Ciralsky Jessica B, Sippel Kimberly C
Department of Ophthalmology, Weill Cornell Medical College, New York, NY, USA.
Clin Ophthalmol. 2013;7:1031-4. doi: 10.2147/OPTH.S45054. Epub 2013 May 31.
Stevens-Johnson syndrome is often associated with blinding ocular surface cicatricial sequelae. Recent reports have described markedly improved clinical outcomes with the application of amniotic membrane to the ocular surface during the acute phase. Here we describe the clinical outcome of a patient with acute Stevens-Johnson syndrome and severe ocular surface involvement in whom the evolving medical condition and family consent resulted in amniotic membrane application to each eye at differing intervals from disease onset.
We undertook a retrospective chart review of a woman with Stevens-Johnson syndrome who presented within hours of disease onset. She underwent application of amniotic membrane to the ocular surface of the left eye during the hyperacute phase (<72 hours after disease onset) and to the right eye at a later time point during the acute phase (six days after disease onset). The clinical outcomes of the two eyes, as well as associated ocular symptoms, were compared over a one-year postoperative period.
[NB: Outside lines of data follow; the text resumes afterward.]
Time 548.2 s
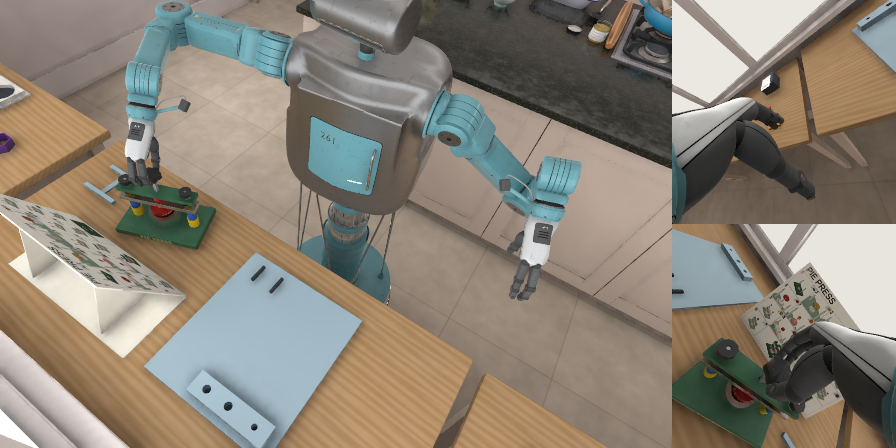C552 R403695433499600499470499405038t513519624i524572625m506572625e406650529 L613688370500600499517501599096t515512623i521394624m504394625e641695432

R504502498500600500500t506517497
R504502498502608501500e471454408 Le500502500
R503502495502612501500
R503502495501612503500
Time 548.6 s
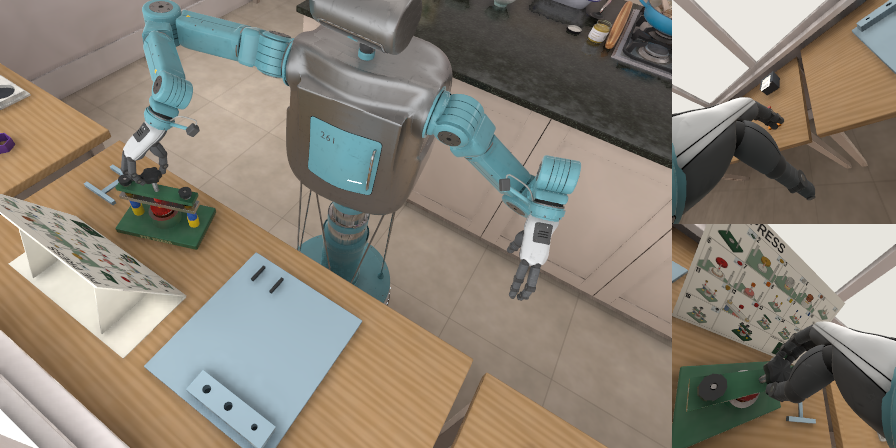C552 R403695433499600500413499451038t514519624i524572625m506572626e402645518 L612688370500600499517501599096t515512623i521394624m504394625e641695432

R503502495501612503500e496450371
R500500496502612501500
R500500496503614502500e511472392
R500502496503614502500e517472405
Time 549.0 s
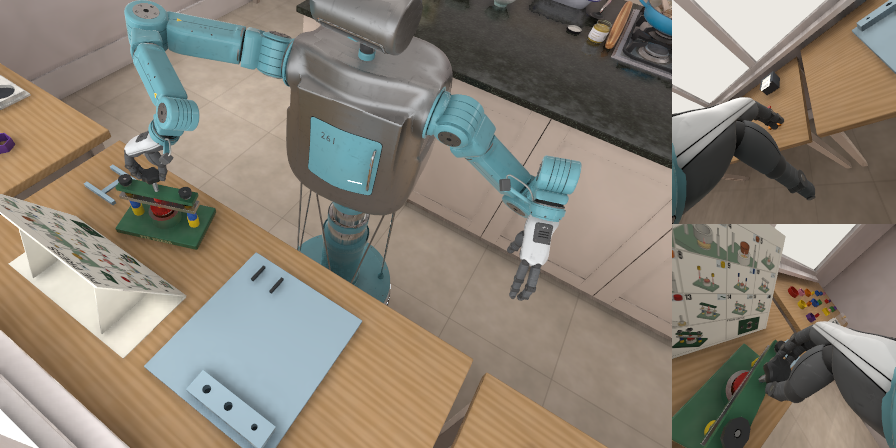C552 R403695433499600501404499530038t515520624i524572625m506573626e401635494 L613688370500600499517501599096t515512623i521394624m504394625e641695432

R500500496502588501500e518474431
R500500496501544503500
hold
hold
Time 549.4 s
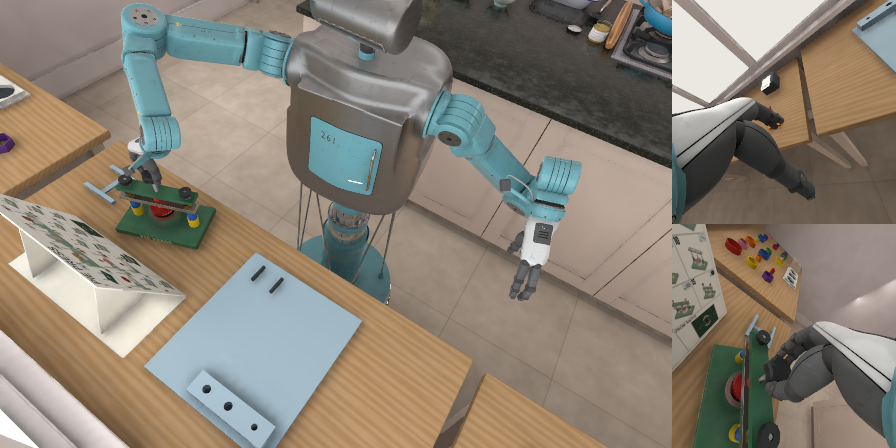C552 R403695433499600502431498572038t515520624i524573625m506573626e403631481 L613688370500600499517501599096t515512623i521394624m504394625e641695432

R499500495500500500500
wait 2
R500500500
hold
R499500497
The right eye, treated later in the course of the disease, required additional surgical procedures and ultimately exhibited significantly more advanced ocular surface pathology than the left. Further, the patient reported more pronounced issues of chronic eye pain and visual difficulties in the right eye.
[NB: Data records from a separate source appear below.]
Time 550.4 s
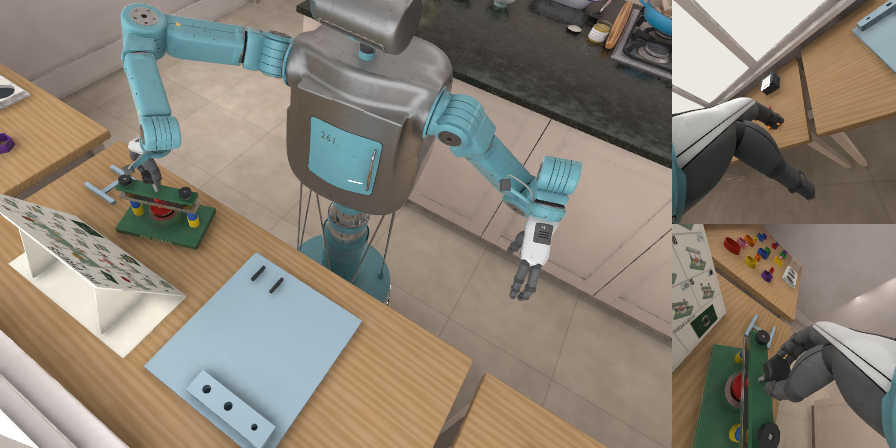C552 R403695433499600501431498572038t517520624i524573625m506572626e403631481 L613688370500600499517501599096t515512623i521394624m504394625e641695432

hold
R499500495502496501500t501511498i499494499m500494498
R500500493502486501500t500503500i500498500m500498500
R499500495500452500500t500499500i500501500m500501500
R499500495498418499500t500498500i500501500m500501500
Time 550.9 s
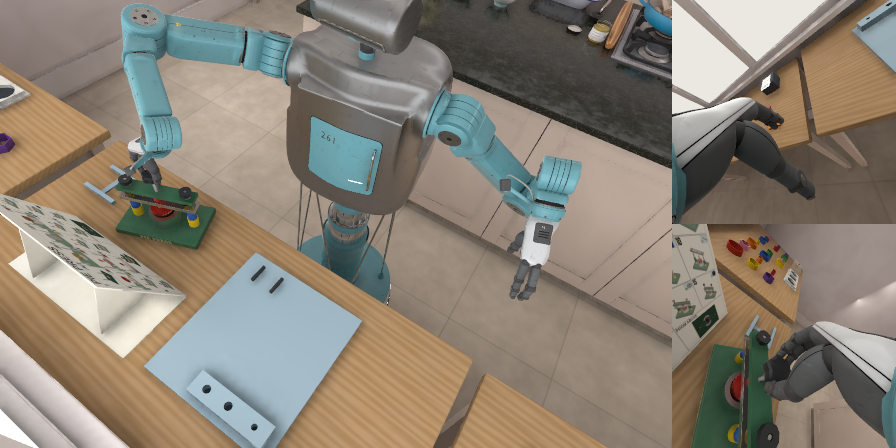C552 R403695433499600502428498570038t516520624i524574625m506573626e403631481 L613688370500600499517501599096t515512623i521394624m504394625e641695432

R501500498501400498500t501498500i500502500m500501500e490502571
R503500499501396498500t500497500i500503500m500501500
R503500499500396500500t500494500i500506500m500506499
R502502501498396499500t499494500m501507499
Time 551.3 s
Earlier intervention with application of amniotic membrane to the ocular surface in this patient with severe ocular involvement secondary to Stevens-Johnson syndrome proved superior. Application of amniotic membrane as soon as possible after disease onset, preferably in the hyperacute phase, appears to result in a significantly better clinical outcome than application later in the disease course.
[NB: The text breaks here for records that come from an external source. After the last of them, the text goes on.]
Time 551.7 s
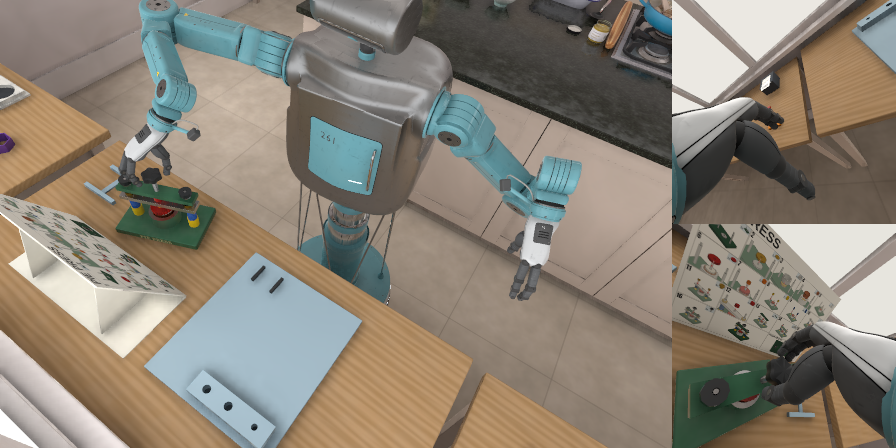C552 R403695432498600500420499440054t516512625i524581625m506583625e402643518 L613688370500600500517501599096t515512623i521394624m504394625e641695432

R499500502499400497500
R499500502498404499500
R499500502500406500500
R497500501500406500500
史蒂文斯-约翰逊综合征常伴有导致失明的眼表瘢痕后遗症。最近的报告描述了在急性期将羊膜应用于眼表可显著改善临床结局。在此,我们描述了一名急性史蒂文斯-约翰逊综合征且眼表严重受累患者的临床结局,该患者不断变化的病情及家属同意使得在疾病发作后的不同时间间隔对每只眼睛应用羊膜。
我们对一名在疾病发作数小时内就诊的史蒂文斯-约翰逊综合征女性患者进行了回顾性病历审查。她在超急性期(疾病发作后<72小时)对左眼眼表应用了羊膜,并在急性期的稍后时间点(疾病发作六天后)对右眼应用了羊膜。在术后一年期间比较了两只眼睛的临床结局以及相关的眼部症状。
在疾病过程中较晚接受治疗的右眼需要额外的手术,最终眼表病理改变明显比左眼更严重。此外,患者报告右眼的慢性眼痛和视力问题更明显。
对于这名继发于史蒂文斯-约翰逊综合征且眼表严重受累的患者,早期对眼表应用羊膜进行干预被证明更具优势。疾病发作后尽快应用羊膜,最好是在超急性期,似乎比在疾病过程后期应用能带来明显更好的临床结局。